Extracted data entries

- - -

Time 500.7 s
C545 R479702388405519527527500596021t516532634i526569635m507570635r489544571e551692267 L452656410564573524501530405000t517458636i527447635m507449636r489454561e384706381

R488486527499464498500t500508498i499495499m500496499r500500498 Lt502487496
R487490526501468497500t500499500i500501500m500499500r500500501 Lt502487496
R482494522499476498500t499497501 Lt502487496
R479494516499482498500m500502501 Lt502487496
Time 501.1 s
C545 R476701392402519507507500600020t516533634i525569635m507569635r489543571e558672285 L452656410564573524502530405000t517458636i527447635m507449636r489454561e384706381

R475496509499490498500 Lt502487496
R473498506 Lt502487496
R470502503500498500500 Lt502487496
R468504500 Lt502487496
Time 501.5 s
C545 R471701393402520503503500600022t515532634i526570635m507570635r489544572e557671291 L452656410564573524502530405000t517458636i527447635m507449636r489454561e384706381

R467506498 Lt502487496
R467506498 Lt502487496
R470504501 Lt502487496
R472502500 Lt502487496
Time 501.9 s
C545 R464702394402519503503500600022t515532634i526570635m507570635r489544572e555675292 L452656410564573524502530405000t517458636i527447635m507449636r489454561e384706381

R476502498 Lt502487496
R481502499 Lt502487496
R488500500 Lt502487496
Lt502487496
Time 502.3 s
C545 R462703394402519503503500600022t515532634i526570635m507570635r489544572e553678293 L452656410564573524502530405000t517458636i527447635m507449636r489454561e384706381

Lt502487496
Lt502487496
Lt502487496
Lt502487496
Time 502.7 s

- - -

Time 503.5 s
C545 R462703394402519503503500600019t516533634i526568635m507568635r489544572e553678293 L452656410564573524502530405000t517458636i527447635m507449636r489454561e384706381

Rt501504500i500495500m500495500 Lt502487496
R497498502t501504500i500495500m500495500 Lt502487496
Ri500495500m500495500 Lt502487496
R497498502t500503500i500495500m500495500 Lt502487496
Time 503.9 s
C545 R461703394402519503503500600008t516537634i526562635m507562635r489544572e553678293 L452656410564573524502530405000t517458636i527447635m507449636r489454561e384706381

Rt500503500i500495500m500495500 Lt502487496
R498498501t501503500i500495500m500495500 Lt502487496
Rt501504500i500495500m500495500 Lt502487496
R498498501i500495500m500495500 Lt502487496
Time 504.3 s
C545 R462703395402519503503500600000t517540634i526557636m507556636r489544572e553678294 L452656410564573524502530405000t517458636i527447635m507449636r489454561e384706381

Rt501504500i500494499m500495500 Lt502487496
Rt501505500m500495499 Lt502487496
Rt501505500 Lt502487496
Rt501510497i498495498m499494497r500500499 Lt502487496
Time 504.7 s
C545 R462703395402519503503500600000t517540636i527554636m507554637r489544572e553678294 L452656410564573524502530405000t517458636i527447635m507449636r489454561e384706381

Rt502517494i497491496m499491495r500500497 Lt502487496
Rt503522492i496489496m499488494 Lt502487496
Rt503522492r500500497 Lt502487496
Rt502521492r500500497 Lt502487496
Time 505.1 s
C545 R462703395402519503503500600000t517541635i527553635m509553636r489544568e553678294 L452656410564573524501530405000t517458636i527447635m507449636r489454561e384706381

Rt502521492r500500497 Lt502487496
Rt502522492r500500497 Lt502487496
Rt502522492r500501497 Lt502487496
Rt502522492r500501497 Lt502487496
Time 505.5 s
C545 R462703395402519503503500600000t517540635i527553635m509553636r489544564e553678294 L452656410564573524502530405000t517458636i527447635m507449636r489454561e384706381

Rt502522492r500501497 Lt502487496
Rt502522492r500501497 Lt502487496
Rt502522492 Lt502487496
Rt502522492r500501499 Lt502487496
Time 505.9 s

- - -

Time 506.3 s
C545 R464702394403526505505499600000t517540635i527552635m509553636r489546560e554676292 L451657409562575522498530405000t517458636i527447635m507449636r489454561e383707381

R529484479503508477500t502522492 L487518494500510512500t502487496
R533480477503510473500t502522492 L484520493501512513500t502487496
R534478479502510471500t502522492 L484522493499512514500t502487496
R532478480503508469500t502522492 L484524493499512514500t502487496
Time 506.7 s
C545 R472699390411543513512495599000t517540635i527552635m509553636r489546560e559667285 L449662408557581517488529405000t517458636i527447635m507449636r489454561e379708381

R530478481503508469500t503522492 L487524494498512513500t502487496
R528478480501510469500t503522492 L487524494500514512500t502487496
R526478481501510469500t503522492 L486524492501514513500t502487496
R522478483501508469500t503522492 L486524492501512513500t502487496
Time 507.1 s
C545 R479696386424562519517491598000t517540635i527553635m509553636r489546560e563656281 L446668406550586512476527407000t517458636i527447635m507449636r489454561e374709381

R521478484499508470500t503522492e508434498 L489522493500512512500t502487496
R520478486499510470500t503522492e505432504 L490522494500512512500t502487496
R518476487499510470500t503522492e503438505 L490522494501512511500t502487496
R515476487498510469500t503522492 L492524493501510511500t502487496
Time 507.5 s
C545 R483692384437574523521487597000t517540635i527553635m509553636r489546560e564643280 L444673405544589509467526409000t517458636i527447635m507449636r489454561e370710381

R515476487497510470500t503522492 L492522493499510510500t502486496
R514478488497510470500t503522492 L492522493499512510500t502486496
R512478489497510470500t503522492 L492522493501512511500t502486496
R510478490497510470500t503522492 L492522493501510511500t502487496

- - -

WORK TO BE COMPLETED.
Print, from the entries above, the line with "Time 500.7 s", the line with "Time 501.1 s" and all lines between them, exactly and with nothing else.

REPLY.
Time 500.7 s
C545 R479702388405519527527500596021t516532634i526569635m507570635r489544571e551692267 L452656410564573524501530405000t517458636i527447635m507449636r489454561e384706381

R488486527499464498500t500508498i499495499m500496499r500500498 Lt502487496
R487490526501468497500t500499500i500501500m500499500r500500501 Lt502487496
R482494522499476498500t499497501 Lt502487496
R479494516499482498500m500502501 Lt502487496
Time 501.1 s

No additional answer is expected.